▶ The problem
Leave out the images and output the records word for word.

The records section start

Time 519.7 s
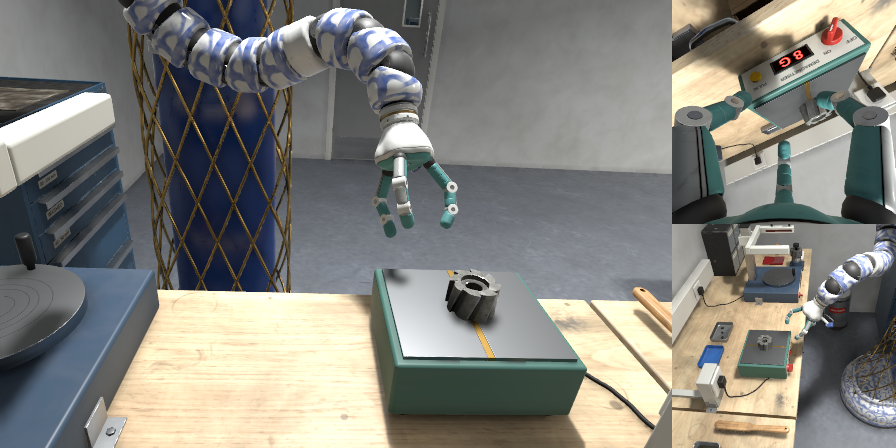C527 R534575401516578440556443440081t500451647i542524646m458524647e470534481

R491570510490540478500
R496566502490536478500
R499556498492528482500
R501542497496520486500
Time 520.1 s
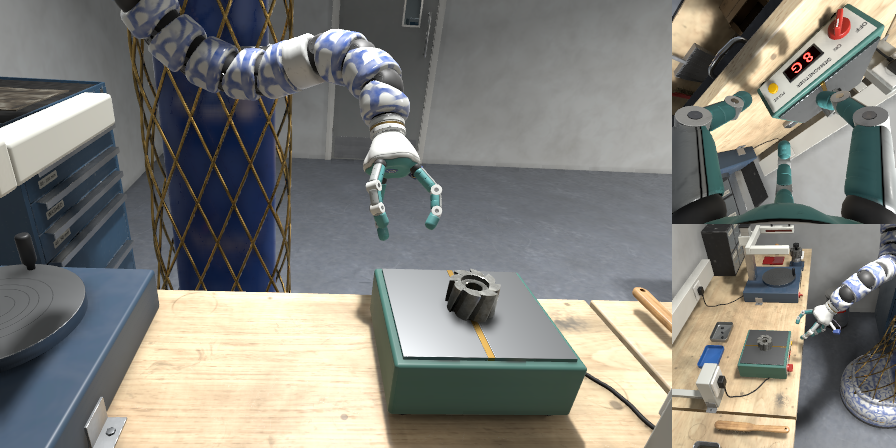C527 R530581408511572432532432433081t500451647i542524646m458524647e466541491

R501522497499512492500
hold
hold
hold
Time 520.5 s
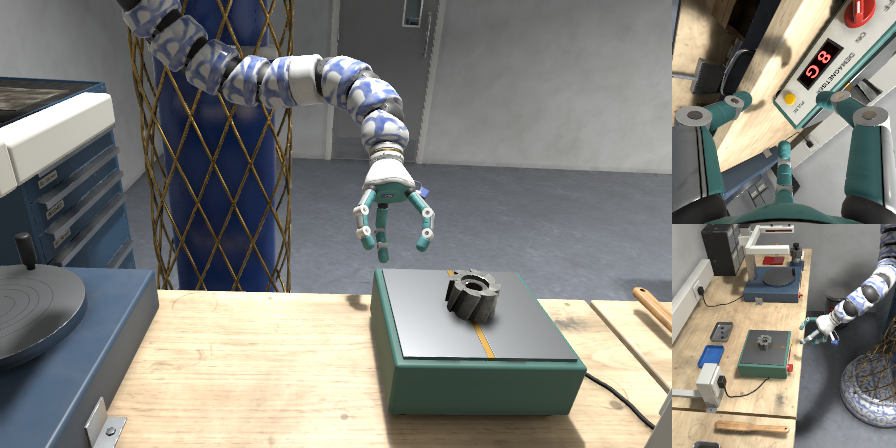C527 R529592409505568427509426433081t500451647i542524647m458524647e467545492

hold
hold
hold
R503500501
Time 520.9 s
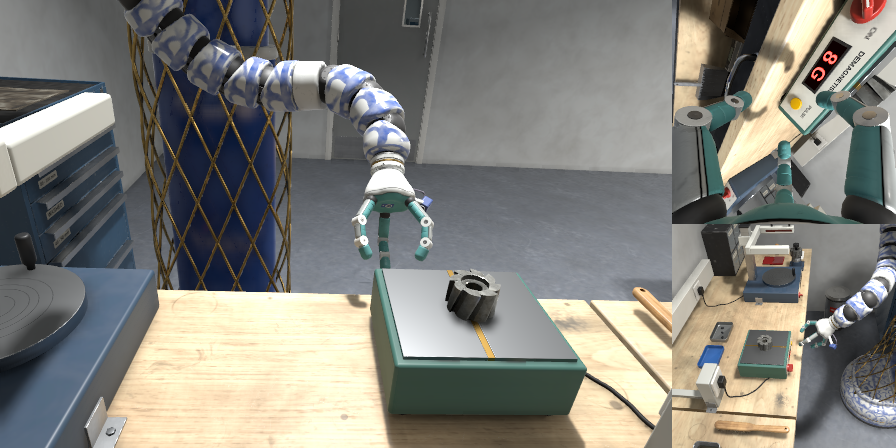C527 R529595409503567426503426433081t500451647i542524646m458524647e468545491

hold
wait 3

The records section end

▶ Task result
Time 519.7 s
C527 R534575401516578440556443440081t500451647i542524646m458524647e470534481

R491570510490540478500
R496566502490536478500
R499556498492528482500
R501542497496520486500
Time 520.1 s
C527 R530581408511572432532432433081t500451647i542524646m458524647e466541491

R501522497499512492500
hold
hold
hold
Time 520.5 s
C527 R529592409505568427509426433081t500451647i542524647m458524647e467545492

hold
hold
hold
R503500501
Time 520.9 s
C527 R529595409503567426503426433081t500451647i542524646m458524647e468545491

hold
wait 3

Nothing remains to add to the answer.